E qualcuno si ricorderà che in attesa della replica di Conte il 18 gennaio scorso alla Camera il vicesegretario della Lega e Giggino ‘a gazzosa si appartarono in un colloquio durato una buona mezzora. E’ vero che il centrodestra salirà al Colle compatto e dunque una fuga in avanti che spiazzi Giorgia Meloni sembrerebbe fuori dal novero delle possibilità, ma è del pari vero che il centrodestra porterà al Presidente della Repubblica rispetto alla prima opzione che è quella delle elezioni subito una ipotesi subordinata. E qual è questa ipotesi subordinata? Un governo – loro dicono a guida centrodestra, ma si può trattare: ecco il Re Di Maio – che si impegni a fare le tre cose indispensabili (piano del Recovery, piano vaccinale, sostegno all’economia) e guidi il Paese alle elezioni entro il semestre bianco che scatta ad agosto.
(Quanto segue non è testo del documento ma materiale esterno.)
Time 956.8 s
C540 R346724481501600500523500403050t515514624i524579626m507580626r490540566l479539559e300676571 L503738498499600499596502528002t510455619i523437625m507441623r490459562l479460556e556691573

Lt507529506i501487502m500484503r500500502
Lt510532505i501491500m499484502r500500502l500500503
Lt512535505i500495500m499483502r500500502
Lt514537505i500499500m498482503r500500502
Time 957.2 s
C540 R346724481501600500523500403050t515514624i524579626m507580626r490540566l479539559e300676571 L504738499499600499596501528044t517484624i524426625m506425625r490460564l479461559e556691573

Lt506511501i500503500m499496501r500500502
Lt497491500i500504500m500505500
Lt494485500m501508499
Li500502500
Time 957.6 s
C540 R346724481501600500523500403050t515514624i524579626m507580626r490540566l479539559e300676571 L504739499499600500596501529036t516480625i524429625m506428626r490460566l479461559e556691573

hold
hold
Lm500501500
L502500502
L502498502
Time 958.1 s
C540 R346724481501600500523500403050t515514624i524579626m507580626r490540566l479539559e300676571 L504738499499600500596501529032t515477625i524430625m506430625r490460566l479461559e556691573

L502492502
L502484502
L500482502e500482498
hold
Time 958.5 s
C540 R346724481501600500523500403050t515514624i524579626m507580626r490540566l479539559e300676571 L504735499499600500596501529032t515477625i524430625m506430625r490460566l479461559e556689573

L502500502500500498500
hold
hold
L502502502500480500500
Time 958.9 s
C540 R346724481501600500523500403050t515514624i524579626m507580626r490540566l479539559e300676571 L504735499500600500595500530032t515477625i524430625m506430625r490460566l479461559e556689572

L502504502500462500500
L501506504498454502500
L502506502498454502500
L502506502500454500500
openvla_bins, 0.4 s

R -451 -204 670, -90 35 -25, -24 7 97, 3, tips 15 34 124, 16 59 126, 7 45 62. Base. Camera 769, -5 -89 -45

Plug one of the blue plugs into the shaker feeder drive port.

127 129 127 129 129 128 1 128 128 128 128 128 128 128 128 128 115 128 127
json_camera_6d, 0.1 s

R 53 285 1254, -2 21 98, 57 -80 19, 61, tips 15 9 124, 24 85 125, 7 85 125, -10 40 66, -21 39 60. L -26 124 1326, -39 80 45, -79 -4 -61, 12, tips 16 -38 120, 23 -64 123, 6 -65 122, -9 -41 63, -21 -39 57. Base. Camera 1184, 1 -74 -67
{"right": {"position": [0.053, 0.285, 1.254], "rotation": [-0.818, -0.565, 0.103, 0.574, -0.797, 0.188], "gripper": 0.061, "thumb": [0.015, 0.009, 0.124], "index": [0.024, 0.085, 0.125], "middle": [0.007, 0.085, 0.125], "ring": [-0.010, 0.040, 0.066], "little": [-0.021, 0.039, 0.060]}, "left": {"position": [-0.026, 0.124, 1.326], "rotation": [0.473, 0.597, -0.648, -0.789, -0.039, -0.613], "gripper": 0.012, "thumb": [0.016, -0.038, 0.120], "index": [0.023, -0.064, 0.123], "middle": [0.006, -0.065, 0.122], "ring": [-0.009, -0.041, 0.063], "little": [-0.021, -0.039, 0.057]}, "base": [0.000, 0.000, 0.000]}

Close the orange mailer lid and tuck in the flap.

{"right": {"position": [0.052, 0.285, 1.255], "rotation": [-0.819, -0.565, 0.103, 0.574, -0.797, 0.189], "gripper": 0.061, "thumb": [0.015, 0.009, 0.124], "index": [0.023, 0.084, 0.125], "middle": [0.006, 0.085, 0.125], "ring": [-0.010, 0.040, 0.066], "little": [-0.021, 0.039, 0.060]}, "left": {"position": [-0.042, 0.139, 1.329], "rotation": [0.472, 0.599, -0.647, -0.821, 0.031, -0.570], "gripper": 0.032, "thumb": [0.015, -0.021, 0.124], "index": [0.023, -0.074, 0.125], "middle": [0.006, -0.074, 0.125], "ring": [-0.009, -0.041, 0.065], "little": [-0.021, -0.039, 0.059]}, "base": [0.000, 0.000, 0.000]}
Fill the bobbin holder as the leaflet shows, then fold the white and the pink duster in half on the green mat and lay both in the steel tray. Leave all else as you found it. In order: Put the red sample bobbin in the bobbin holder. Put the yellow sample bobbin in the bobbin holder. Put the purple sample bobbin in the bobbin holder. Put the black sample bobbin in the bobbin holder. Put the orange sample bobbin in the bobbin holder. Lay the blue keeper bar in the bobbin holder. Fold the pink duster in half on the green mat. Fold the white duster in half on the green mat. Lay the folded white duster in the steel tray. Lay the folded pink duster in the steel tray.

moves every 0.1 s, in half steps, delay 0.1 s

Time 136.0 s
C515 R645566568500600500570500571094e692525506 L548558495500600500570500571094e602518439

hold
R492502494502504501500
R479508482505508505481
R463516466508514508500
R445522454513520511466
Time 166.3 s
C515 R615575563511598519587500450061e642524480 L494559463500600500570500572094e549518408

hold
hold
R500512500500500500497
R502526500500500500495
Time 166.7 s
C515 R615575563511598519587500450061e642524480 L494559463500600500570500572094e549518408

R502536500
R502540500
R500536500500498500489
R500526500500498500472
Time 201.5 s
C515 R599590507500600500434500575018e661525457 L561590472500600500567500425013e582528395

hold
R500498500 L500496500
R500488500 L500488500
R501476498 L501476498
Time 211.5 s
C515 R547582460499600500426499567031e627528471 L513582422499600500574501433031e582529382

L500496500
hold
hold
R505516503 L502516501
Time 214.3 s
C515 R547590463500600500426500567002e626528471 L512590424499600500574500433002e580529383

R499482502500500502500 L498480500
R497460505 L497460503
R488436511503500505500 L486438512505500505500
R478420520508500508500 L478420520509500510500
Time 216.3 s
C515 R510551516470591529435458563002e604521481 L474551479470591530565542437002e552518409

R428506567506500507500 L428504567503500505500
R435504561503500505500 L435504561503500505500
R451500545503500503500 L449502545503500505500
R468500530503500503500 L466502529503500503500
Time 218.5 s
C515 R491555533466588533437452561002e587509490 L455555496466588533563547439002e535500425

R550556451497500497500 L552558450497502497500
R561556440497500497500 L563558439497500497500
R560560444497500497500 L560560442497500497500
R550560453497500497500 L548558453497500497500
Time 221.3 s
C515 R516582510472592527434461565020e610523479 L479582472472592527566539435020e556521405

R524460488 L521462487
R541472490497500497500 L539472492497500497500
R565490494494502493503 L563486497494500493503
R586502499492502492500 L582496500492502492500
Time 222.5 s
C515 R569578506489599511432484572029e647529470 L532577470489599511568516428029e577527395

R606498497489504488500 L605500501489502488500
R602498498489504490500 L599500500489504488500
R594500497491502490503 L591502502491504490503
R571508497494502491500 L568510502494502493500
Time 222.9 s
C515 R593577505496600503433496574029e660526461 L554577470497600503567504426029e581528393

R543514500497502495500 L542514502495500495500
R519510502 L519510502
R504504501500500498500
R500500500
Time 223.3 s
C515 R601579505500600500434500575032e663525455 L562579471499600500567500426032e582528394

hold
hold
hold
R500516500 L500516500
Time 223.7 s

E chi lo dice che un siffatto governo col centrodestra compatto non potrebbe allargarsi a una parte dei pentastellati con Luigi Di Maio gratificato del Palazzo e magari con qualche posto garantito in lista? Nella pancia grillina ce ne sono molti di consonanti alla Lega. E chi lo dice che Matteo Renzi non avrebbe a quel punto interesse a stare da quella parte? Il motivo? Tutto di tecnica istituzionale che diventa politica. Se non si mettono d’accordo si andrà a votare per il prossimo Parlamento con l’attuale legge elettorale che ha una quota di maggioritario. Con questa legge il centrodestra farebbe cappotto in tutti i collegi maggioritari. Renzi potrebbe farsi garantire una legge proporzionale e di solito è più il centrodestra incline a mantenere le promesse che non il Pd (a meno di non poterlo ricattare come ha fatto nella presente crisi Italia Viva). Non solo, se non si danno una mossa, si trovano con i delegati regionali che partecipano alle elezioni del Presidente della Repubblica che hanno un peso assai più rilevante che in passato se nel frattempo si elegge un nuovo Parlamento con la riduzione di un terzo degli eletti senza modificare la Costituzione che assegna ad ogni regione tre grandi elettori per il Quirinale. Un bel rebus. Peraltro sono proprio queste le ragioni che fanno dire al Pd che non si può andare a votare ora. Ma con un re Di Maio tutto è possibile.